It’s kind of weird — there’s nobody in Hollywood that attracts as much snark and derision as a personality than Tom Cruise, and yet almost all of his movies make money, there are so, so many of them, and more of them are good than bad. Is it his impossible good looks? His religion? His excessive enthusiasm and zest for life? The fact that most of the time he plays super-cocky guys that could stand to be taken down a peg or two? I don’t know, but I do know better than to bet against Oblivion, which opened this past weekend. Need proof? Cue up almost any of his 24 movies available on Blockbuster On Demand, lie back, and enjoy The Cruise.
A straight-A high school student (Cruise) meets an extra sexy young call girl (Rebecca DeMornay), drives his dad’s Porsche into a lake, and turns the family home into a whorehouse while his parents are out of town for the weekend. Princeton could use a guy like Joel!
A super-cocky Navy pilot (you know who) goes to train with the best of the best, breaks all the rules, shares some uncomfortably long stares with Val Kilmer, plays volleyball, and beats the Russkies in a dogfight without starting World War III. All in a day’s work!

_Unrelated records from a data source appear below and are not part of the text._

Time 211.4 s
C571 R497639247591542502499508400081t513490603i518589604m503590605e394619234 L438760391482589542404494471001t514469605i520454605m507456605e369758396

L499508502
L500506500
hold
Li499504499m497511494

A high-end car salesman (who else?) learns he’s been cut out of his estranged father’s will in favor of the severely autistic older brother (Dustin Hoffman) he never knew he had, so he kidnaps him in hopes of getting a cut of the cash. Everyone remembers Hoffman’s performance, but this was Cruise’s first meaty dramatic role, for which he drew (deserved) critical accolades.